Multilingual Prompting for Improving LLM Generation Diversity
Qihan Wang, Shidong Pan, Tal Linzen, Emily Black
TL;DR
This work identifies the lack of cultural and demographic diversity in LLM generations and proposes multilingual prompting as a principled method to activate culture-specific knowledge across languages. By creating multiple prompt variants in different languages with cultural cues and aggregating their responses, the method yields higher diversity than prior approaches while preserving factual accuracy. Language alignment also reduces culture-specific hallucinations, and the diversity gains scale with the number of languages and vary by model size and resource level. The results suggest multilingual prompting as a practical, scalable technique to elicit broader perspectives from LLMs for diverse and more representative outputs.
Abstract
Large Language Models (LLMs) are known to lack cultural representation and overall diversity in their generations, from expressing opinions to answering factual questions.

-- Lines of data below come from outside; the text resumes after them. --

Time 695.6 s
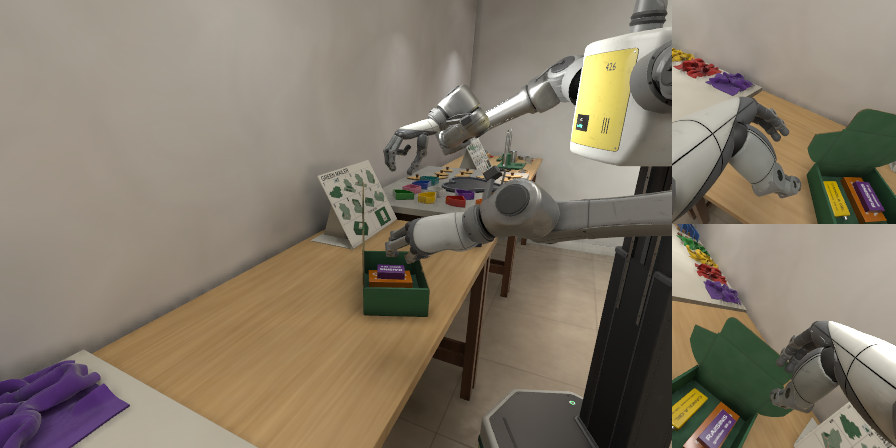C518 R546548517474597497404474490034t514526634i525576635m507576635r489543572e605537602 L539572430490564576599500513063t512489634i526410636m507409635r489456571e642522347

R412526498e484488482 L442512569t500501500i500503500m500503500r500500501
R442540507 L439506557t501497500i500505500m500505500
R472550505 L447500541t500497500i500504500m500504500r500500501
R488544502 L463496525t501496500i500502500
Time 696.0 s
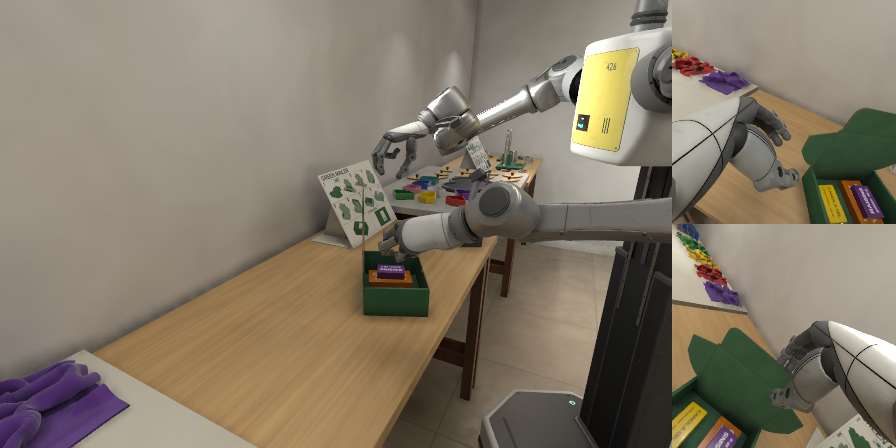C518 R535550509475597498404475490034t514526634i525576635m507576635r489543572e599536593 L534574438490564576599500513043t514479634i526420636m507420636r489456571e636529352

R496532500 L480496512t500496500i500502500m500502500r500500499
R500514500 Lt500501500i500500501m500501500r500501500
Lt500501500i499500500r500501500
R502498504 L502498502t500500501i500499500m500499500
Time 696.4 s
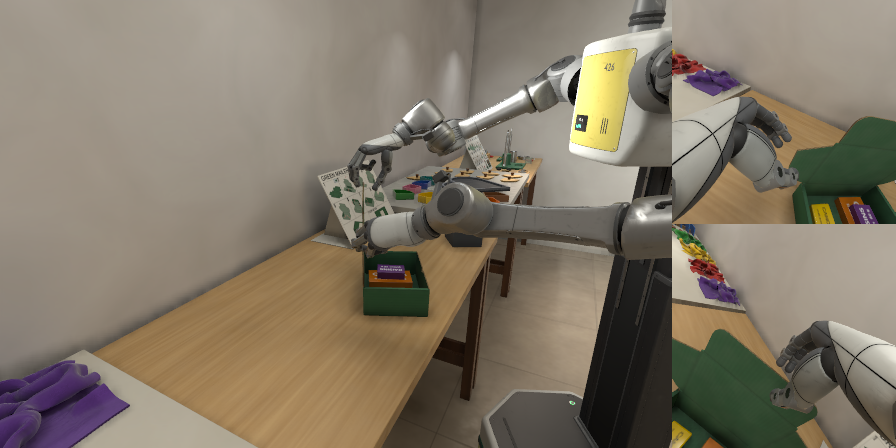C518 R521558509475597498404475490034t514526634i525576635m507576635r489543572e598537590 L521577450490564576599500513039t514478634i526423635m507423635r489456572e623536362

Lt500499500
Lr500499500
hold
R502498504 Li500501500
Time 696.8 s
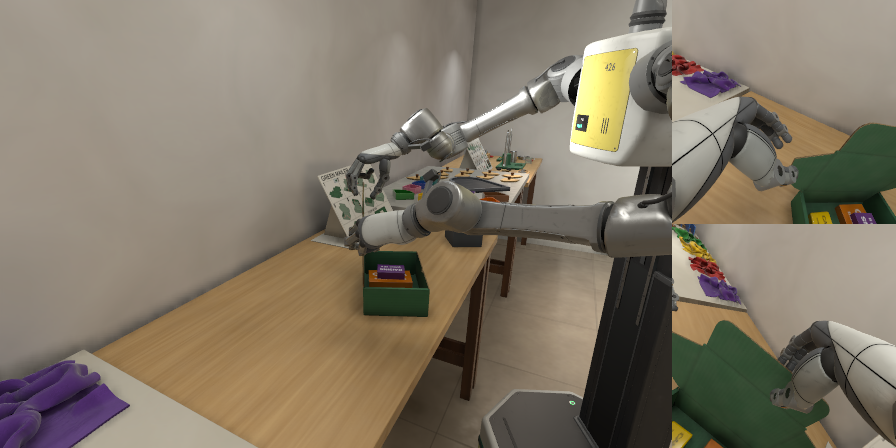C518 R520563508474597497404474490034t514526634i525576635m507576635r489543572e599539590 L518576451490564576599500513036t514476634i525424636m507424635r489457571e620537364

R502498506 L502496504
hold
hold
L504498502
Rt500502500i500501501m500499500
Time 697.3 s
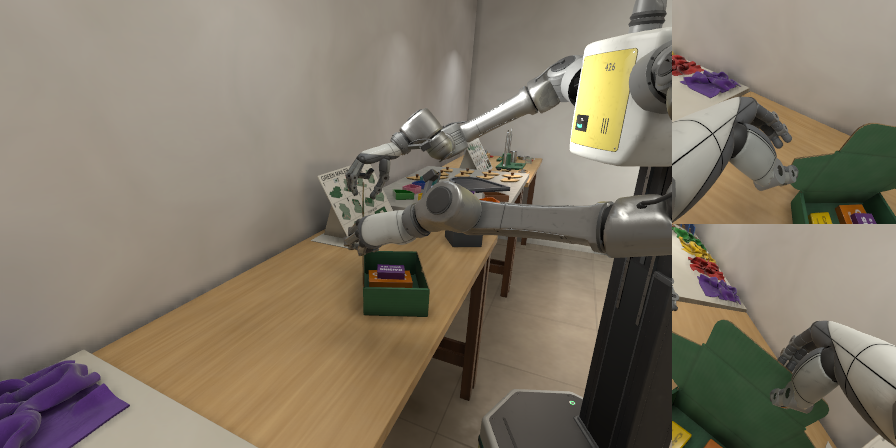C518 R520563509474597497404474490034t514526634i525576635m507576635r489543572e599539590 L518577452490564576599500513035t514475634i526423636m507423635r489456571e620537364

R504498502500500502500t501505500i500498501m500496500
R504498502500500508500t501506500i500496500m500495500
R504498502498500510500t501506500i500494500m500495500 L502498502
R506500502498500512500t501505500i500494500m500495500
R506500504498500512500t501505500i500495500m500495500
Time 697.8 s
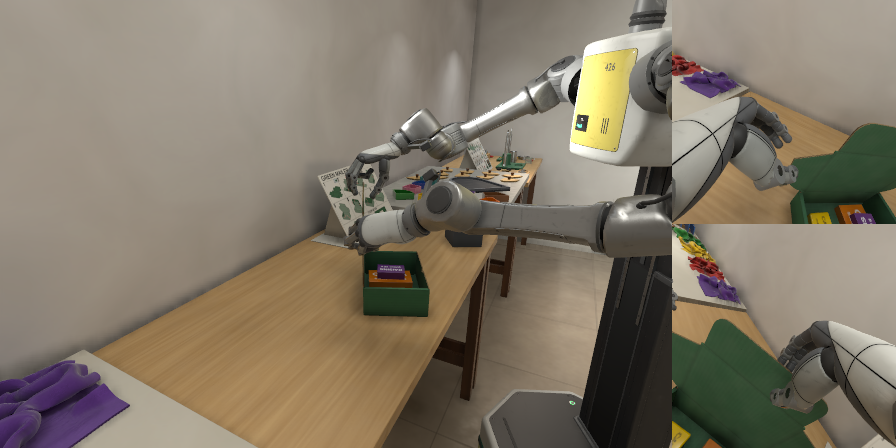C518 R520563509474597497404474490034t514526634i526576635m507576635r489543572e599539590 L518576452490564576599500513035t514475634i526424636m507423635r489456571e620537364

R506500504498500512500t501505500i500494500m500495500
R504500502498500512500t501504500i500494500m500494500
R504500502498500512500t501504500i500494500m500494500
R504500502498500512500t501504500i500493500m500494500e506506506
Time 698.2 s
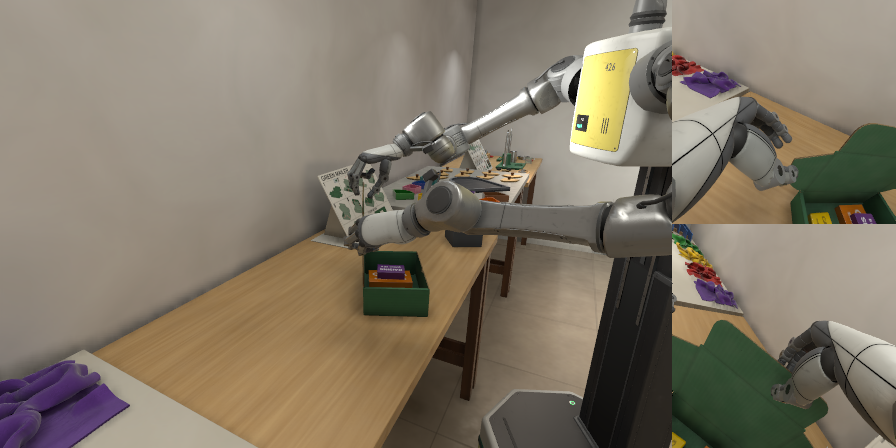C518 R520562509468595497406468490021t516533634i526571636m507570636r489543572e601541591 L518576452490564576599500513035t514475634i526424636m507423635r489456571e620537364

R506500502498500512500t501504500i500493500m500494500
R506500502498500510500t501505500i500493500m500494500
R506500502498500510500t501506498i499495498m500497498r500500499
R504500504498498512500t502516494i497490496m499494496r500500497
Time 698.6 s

To mitigate this problem, we propose multilingual prompting: a prompting method which generates several variations of a base prompt with added cultural and linguistic cues from several cultures, generates responses, and then combines the results. Building on evidence that LLMs have language-specific knowledge, multilingual prompting seeks to increase diversity by activating a broader range of cultural knowledge embedded in model training data. Through experiments across multiple models (GPT-4o, GPT-4o-mini, LLaMA 70B, and LLaMA 8B), we show that multilingual prompting consistently outperforms existing diversity-enhancing techniques such as high-temperature sampling, step-by-step recall, and persona prompting. Further analyses show that the benefits of multilingual prompting vary between high and low resource languages and across model sizes, and that aligning the prompting language with cultural cues reduces hallucination about culturally-specific information.